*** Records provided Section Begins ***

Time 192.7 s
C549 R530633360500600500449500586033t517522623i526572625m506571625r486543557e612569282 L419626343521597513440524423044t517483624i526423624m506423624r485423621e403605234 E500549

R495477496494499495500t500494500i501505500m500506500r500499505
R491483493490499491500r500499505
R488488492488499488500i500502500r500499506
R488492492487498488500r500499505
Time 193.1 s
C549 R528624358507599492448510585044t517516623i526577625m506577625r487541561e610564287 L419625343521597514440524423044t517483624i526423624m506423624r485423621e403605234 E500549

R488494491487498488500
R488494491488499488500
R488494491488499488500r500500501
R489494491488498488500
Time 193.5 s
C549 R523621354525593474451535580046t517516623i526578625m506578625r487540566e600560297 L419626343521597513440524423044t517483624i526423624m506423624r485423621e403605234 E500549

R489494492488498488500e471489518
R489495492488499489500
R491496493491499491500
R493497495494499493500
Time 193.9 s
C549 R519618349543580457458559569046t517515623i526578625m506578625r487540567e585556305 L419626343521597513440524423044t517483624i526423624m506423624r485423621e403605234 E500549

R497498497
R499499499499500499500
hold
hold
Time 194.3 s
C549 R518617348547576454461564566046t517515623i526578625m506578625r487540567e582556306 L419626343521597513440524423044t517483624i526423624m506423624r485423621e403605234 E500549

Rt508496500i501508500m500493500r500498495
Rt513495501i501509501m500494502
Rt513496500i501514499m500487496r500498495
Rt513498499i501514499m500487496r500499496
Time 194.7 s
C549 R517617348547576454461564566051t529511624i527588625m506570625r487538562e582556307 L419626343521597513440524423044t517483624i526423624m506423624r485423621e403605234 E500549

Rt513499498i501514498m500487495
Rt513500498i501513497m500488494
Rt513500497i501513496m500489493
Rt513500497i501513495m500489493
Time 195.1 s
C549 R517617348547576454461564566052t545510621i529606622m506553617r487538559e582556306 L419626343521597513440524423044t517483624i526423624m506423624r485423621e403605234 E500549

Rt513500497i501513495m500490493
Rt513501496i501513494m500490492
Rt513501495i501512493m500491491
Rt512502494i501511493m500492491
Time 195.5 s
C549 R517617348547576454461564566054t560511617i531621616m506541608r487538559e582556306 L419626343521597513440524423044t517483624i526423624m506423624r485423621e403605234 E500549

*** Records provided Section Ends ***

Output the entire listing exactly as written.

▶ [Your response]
Time 192.7 s
C549 R530633360500600500449500586033t517522623i526572625m506571625r486543557e612569282 L419626343521597513440524423044t517483624i526423624m506423624r485423621e403605234 E500549

R495477496494499495500t500494500i501505500m500506500r500499505
R491483493490499491500r500499505
R488488492488499488500i500502500r500499506
R488492492487498488500r500499505
Time 193.1 s
C549 R528624358507599492448510585044t517516623i526577625m506577625r487541561e610564287 L419625343521597514440524423044t517483624i526423624m506423624r485423621e403605234 E500549

R488494491487498488500
R488494491488499488500
R488494491488499488500r500500501
R489494491488498488500
Time 193.5 s
C549 R523621354525593474451535580046t517516623i526578625m506578625r487540566e600560297 L419626343521597513440524423044t517483624i526423624m506423624r485423621e403605234 E500549

R489494492488498488500e471489518
R489495492488499489500
R491496493491499491500
R493497495494499493500
Time 193.9 s
C549 R519618349543580457458559569046t517515623i526578625m506578625r487540567e585556305 L419626343521597513440524423044t517483624i526423624m506423624r485423621e403605234 E500549

R497498497
R499499499499500499500
hold
hold
Time 194.3 s
C549 R518617348547576454461564566046t517515623i526578625m506578625r487540567e582556306 L419626343521597513440524423044t517483624i526423624m506423624r485423621e403605234 E500549

Rt508496500i501508500m500493500r500498495
Rt513495501i501509501m500494502
Rt513496500i501514499m500487496r500498495
Rt513498499i501514499m500487496r500499496
Time 194.7 s
C549 R517617348547576454461564566051t529511624i527588625m506570625r487538562e582556307 L419626343521597513440524423044t517483624i526423624m506423624r485423621e403605234 E500549

Rt513499498i501514498m500487495
Rt513500498i501513497m500488494
Rt513500497i501513496m500489493
Rt513500497i501513495m500489493
Time 195.1 s
C549 R517617348547576454461564566052t545510621i529606622m506553617r487538559e582556306 L419626343521597513440524423044t517483624i526423624m506423624r485423621e403605234 E500549

Rt513500497i501513495m500490493
Rt513501496i501513494m500490492
Rt513501495i501512493m500491491
Rt512502494i501511493m500492491
Time 195.5 s
C549 R517617348547576454461564566054t560511617i531621616m506541608r487538559e582556306 L419626343521597513440524423044t517483624i526423624m506423624r485423621e403605234 E500549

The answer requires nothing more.